Ha muerto Jean Daniel. Dos semanas después de que lo hiciera George Steiner. Nos estamos quedando sin maestros, sin aquellos hitos que supusieron un modelo en el que basar nuestros anhelos de conocimiento y de libertad. Antes lo había hecho Kapuscinski, y mucho antes, perdido en la noche de los tiempos, Stefan Zweig.
Jean Daniel fue ante todo un periodista. De la vieja escuela. De los que creían que la pluma era un arma cargada de futuro capaz de transformar el mundo una vez sometido este a un análisis riguroso y a la aplicación de los valores de libertad, igual y fraternidad. Y de los que tenían grabado en su mente, a la manera de Montaigne en las cerchas de madera de su torre, un principio clásico inmutable: soy hombre y nada de lo humano me es ajeno, que escribió Terencio. Fue discípulo de Albert Camus y fundó el “Nouvel Observateur”, un semanario progresista que reunió en sus páginas a lo más granado de la intelectualidad francesa que rechazaba con igual denuedo el totalitarismo nazi que el bolchevismo, el antisemitismo que el sionismo.

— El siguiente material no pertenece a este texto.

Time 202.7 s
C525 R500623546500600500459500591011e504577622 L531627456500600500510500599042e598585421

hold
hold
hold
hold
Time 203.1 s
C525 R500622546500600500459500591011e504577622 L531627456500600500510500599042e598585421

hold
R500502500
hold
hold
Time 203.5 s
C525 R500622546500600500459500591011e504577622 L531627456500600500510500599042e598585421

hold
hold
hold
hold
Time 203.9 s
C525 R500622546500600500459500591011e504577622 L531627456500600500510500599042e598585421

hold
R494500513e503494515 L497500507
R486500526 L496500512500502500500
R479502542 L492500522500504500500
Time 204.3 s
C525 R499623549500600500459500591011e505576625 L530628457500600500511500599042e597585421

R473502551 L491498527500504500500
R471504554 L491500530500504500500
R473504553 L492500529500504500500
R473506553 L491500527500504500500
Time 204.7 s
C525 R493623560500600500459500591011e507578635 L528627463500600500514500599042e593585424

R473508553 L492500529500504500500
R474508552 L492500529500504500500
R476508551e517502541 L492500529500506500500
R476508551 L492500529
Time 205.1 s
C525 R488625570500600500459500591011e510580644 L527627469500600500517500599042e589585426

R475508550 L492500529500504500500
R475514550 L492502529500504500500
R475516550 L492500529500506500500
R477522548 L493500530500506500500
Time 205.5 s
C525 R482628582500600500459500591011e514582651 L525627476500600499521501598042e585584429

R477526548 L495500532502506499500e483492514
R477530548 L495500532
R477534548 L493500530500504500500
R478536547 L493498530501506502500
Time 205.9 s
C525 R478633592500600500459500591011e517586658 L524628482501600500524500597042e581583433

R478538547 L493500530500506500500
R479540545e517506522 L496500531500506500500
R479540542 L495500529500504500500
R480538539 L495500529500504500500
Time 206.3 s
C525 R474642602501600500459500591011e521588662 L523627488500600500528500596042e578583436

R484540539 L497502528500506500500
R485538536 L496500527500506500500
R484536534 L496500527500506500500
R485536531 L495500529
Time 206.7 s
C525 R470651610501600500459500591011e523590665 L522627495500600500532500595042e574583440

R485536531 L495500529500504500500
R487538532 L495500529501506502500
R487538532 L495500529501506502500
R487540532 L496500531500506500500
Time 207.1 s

Ahora, en la época del crepúsculo de las ideologías, parece fácil, pero entonces no era una empresa sin riesgo.
A Jean Daniel le dieron el Príncipe de Asturias en el 2004. En Oviedo tuvo un encuentro previo con periodistas al que acudieron los entonces Príncipes Felipe y Letizia. Su discurso fue parecido al que un día después desgranó ante el auditorio general: la ingenuidad europea creyó que tras la caída del Muro de Berlín en 1989 serían por fin universales los valores surgidos de la Revolución Francesa, y que estos iban a ir parejos a los que emanaran de la diversidad cultural en un mundo globalizado sin las amenazas del enfrentamiento entre las grandes potencias. Sería el fin de los nacionalismos y de la lucha de clases; de los imperios que venían gobernando el mundo desde el siglo XVII y de las ideologías que funcionaban como religiones. Y fue un error. Pronto el desengaño fue parejo al proceso que evidenciaba que las religiones se convertían en ideología con reminiscencias medievales y que cuando los imperios, o el estado-nación, retroceden, avanzan las etnias y los nacionalismos excluyentes, y con ello el rechazo al distinto, al pobre, al infiel, a quien no pertenece a la comunidad y utiliza sus signos distintivos.
Es entonces misión de los medios de comunicación, argumentaba, parapetarse ante el resurgir de los totalitarismos, de los dogmas, del pensamiento único no dialéctico, de la mentira que persigue un fin espurio – y eso que todavía no estaban de moda las redes sociales y los fake news, pero sí los tabloides amarillos-, y servir defendiendo aquello sin lo cual el hombre no adquiere el rango de humano.
Daniel tenía un hermoso concepto del periodista. Lo concebía como observador que no solo constata la realidad, sino que la piensa, la interpreta, la desmenuza hasta sus últimas raíces, y también como cronista que sabe que desde la comunidad más pequeña está destinado a escribir la Historia, así, con mayúsculas. Sin esos dos elementos: pensar en lo que acontece antes de difundirlo y escribir como si se estuviera realizando la crónica de un acontecimiento, los medios de comunicación se empobrecen, se quedan en meros voceros del instante.
Jean Daniel no era pesimista sobre el futuro, en especial de los periódicos: los concebía como el instrumento cotidiano idóneo para unir la Razón que predicaba Descartes con la exaltación de la Vida que perseguía Unamuno, y ello a través del tratamiento racional de la realidad más próxima y con la protección del impulso vital de los pueblos. Los medios de comunicación veraces, rigurosos, son instrumentos básicos, según Daniel, para el sostenimiento de los valores que componen la civilización occidental, y más expresamente la europea. Sin ellos, la reflexión y la mesura se alejan de una vida cotidiana ganada hoy día por otros objetivos y otras necesidades.
Ha muerto el hombre pero queda el testimonio, el modelo, el ejemplo. Por eso decía Cicerón que los grandes nunca desaparecen, tan fuerte “es la honra, el recuerdo, la añoranza de los amigos que los acompañan”, que siempre terminan perviviendo en la memoria de los tiempos.